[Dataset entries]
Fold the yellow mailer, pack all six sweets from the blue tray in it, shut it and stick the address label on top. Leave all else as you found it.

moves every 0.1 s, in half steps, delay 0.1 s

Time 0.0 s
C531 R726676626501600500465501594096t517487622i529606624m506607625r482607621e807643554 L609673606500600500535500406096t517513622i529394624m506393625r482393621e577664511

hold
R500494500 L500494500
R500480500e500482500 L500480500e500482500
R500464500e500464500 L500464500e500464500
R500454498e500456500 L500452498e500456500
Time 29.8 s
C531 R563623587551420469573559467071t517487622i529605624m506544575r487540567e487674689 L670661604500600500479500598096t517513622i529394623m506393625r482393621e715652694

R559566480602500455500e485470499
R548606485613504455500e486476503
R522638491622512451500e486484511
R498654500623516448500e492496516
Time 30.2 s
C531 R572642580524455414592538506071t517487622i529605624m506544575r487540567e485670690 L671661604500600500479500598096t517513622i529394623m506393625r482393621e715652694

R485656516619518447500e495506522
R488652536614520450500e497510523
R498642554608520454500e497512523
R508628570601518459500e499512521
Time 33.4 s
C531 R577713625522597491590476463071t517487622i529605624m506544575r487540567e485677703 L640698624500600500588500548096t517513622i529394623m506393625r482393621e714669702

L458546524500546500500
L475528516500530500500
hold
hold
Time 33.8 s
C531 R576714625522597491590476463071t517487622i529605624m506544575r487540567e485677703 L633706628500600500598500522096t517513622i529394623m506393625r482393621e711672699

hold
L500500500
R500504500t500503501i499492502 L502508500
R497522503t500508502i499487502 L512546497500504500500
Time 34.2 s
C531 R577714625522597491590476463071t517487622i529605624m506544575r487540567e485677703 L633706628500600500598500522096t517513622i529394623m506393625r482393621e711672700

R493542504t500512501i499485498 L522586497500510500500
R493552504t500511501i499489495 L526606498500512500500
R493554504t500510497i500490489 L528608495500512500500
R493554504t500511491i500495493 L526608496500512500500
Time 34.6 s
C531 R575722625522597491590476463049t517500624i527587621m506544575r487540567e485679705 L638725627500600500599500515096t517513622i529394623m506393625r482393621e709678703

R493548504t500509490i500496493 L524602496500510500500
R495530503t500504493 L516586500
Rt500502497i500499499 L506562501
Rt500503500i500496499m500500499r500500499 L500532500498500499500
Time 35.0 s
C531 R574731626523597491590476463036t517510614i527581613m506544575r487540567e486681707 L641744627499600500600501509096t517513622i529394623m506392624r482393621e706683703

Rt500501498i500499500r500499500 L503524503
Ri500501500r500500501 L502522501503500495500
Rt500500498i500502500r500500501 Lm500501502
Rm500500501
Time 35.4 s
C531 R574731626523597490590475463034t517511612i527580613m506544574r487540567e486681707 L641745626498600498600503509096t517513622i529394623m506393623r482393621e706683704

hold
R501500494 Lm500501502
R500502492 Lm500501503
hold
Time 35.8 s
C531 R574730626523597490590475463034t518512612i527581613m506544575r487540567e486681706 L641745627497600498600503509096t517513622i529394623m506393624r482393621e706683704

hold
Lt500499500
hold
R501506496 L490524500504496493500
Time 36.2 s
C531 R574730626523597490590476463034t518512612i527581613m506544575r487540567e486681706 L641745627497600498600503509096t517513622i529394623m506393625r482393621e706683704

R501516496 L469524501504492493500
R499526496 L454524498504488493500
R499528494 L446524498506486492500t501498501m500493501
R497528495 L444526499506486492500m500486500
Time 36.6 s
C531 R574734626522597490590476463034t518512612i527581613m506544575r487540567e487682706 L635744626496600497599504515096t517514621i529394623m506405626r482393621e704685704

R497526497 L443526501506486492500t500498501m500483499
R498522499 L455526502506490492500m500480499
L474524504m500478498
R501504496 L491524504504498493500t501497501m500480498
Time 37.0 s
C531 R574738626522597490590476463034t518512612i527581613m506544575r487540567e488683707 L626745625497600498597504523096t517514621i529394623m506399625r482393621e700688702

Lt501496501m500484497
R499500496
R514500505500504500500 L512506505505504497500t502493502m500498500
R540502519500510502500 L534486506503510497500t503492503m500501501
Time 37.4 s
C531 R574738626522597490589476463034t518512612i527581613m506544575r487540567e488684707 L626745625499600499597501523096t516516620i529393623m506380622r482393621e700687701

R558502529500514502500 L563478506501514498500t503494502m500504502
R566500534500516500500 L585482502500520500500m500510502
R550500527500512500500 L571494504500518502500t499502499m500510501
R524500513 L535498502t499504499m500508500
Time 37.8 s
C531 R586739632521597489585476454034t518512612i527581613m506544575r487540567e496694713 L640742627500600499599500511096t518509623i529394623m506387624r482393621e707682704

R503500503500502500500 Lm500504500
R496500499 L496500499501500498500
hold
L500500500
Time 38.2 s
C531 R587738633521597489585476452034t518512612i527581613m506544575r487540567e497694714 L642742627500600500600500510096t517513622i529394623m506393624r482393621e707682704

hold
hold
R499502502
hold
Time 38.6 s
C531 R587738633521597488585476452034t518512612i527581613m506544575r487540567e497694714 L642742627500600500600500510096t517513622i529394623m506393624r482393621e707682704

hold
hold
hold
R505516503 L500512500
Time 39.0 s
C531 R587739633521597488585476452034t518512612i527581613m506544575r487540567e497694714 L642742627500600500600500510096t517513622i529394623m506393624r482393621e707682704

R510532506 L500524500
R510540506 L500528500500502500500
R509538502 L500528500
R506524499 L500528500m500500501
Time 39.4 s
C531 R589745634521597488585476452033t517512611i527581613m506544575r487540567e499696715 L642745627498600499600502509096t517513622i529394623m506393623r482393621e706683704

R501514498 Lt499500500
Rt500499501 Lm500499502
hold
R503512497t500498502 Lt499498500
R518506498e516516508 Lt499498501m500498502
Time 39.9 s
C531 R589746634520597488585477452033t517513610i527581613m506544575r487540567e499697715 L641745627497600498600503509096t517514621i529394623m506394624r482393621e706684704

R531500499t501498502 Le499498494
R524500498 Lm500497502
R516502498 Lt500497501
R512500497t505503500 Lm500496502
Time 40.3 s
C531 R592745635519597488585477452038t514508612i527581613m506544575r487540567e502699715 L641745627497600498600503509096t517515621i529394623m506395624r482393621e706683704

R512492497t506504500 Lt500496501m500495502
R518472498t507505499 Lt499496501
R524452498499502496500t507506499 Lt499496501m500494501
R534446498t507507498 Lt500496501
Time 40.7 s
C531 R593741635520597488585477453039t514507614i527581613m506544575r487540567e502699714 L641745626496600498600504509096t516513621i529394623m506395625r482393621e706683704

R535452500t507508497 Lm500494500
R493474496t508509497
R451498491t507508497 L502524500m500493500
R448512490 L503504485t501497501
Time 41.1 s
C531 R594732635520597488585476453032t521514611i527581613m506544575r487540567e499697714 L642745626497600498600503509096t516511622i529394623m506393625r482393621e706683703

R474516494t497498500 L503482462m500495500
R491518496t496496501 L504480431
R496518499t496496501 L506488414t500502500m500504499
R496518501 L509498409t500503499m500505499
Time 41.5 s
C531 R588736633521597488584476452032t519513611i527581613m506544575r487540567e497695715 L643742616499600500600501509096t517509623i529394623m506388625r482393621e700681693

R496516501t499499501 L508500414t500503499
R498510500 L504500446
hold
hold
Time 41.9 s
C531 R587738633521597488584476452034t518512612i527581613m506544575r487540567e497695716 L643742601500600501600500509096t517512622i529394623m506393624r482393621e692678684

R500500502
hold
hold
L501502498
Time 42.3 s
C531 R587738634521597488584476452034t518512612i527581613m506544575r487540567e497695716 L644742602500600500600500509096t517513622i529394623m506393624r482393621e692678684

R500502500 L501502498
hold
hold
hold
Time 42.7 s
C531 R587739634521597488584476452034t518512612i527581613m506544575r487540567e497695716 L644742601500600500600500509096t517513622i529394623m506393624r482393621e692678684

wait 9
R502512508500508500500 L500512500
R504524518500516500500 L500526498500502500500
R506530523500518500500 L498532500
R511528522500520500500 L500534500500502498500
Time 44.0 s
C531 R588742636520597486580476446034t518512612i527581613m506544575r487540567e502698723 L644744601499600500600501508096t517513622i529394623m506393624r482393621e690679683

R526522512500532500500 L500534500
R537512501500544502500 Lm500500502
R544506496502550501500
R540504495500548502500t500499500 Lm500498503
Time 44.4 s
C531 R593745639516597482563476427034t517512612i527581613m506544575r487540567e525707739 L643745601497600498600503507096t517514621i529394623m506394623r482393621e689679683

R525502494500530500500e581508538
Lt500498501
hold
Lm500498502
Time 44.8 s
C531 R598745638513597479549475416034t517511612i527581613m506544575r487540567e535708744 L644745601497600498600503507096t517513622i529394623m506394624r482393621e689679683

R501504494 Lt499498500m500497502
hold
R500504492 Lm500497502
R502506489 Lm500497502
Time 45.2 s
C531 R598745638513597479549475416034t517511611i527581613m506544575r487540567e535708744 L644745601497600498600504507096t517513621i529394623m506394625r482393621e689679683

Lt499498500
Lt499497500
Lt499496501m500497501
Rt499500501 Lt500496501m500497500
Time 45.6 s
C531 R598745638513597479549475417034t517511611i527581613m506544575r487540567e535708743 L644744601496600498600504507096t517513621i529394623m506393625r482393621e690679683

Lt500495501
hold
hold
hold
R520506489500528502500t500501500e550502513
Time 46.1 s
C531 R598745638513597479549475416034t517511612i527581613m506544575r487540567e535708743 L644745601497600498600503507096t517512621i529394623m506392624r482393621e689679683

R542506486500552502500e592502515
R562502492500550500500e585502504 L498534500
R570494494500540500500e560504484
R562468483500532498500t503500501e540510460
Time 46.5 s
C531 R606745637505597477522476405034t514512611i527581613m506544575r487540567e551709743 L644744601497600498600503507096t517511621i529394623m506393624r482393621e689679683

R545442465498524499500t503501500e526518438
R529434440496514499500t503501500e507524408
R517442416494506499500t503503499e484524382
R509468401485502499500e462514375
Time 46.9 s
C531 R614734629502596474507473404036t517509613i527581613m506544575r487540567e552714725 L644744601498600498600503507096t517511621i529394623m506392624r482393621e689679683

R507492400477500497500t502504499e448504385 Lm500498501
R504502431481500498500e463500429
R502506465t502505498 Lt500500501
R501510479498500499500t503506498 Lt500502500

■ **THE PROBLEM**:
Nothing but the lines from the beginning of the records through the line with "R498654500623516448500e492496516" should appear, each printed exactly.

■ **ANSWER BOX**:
Fold the yellow mailer, pack all six sweets from the blue tray in it, shut it and stick the address label on top. Leave all else as you found it.

moves every 0.1 s, in half steps, delay 0.1 s

Time 0.0 s
C531 R726676626501600500465501594096t517487622i529606624m506607625r482607621e807643554 L609673606500600500535500406096t517513622i529394624m506393625r482393621e577664511

hold
R500494500 L500494500
R500480500e500482500 L500480500e500482500
R500464500e500464500 L500464500e500464500
R500454498e500456500 L500452498e500456500
Time 29.8 s
C531 R563623587551420469573559467071t517487622i529605624m506544575r487540567e487674689 L670661604500600500479500598096t517513622i529394623m506393625r482393621e715652694

R559566480602500455500e485470499
R548606485613504455500e486476503
R522638491622512451500e486484511
R498654500623516448500e492496516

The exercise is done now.